Living Too Social in the Education Industry?

The 2018 Verizon Data Breach Investigations Report indicates that in the education industry (yes, it’s an industry), the most prevalent type of data breach is “social attacks.”  What’s a social attack?

Phishing is a social attack.  That’s when you get an email with a link or attachment that just begs to be clicked.  And clicking is the functional equivalent of leaving your front door open when you go on vacation.

A more nuanced social attack is now referred to as “pretexting.”  This is sort of like phishing, though it involves more detailed back-and-forth dialogue with the malicious actor, who often takes on a specific persona to facilitate the scheme.  As Verizon more eloquently explains, pretexting is the “creation of a false narrative to obtain information or influence behavior.”  Think impersonating executives or your Facebook friends.

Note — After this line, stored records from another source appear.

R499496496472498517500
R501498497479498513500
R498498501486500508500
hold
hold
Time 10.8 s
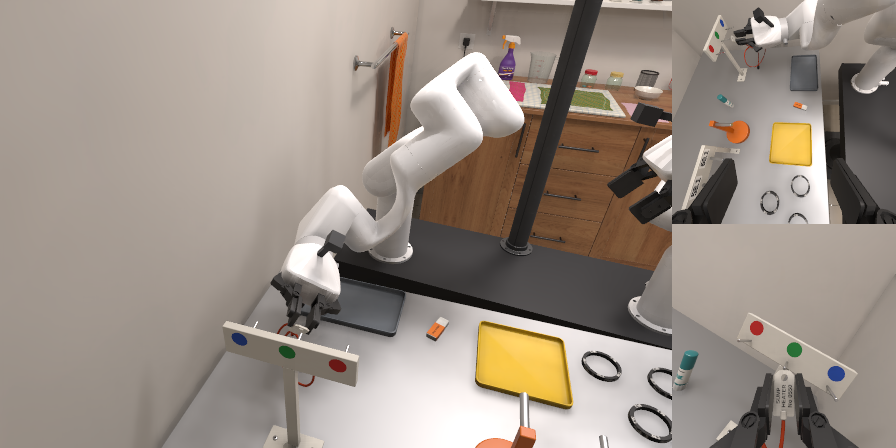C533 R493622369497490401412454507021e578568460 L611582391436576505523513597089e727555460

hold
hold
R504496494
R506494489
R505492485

In either case, you are not getting free money or easy business opportunities, and you’re not just doing what your boss told you to do. You’re getting scammed.

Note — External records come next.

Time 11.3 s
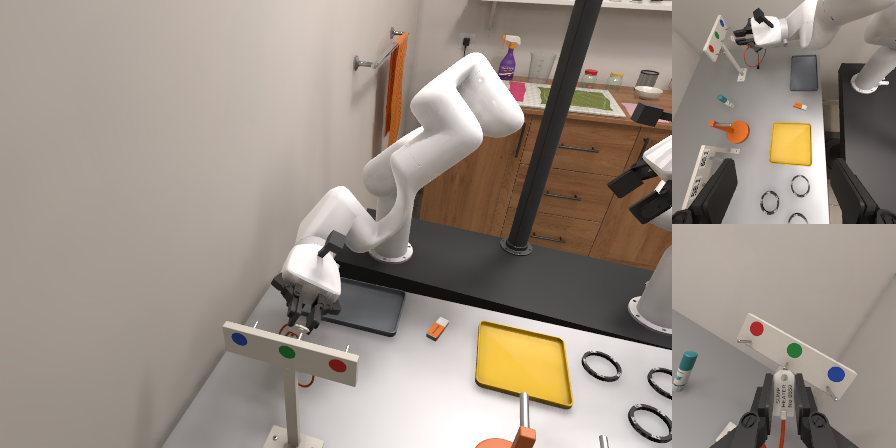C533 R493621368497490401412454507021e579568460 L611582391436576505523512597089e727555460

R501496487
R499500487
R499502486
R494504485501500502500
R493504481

So, why is the education industry particularly vulnerable ?  We’re not exactly sure, but the open nature of educational institutions makes it pretty easy to get a lot of information about employees.  It’s therefore potentially easier to mimic someone else’s persona or to target high value data.

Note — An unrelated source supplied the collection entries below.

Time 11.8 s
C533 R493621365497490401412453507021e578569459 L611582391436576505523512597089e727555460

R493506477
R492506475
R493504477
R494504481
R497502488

Regardless of the reason, education institutions should be mindful that not all social attacks are covered by all cyber insurance policies.  I discuss this in more detail here.  Short version – lying via email to convince an employee to do something he or she shouldn’t may not technically constitute a “data breach” depending on policy language, which sometimes requires actual unauthorized access by a third party into the insured’s network.  On the flip side, your CGL policy may take the position that this is still an excluded “electronically perpetrated” event, which could leave a school or university in a difficult Catch-22 scenario.  Given the Verizon findings, education institutions should ensure that social attacks are covered either by their CGL policies or their stand-alone cyber coverage.  The coverage is widely available.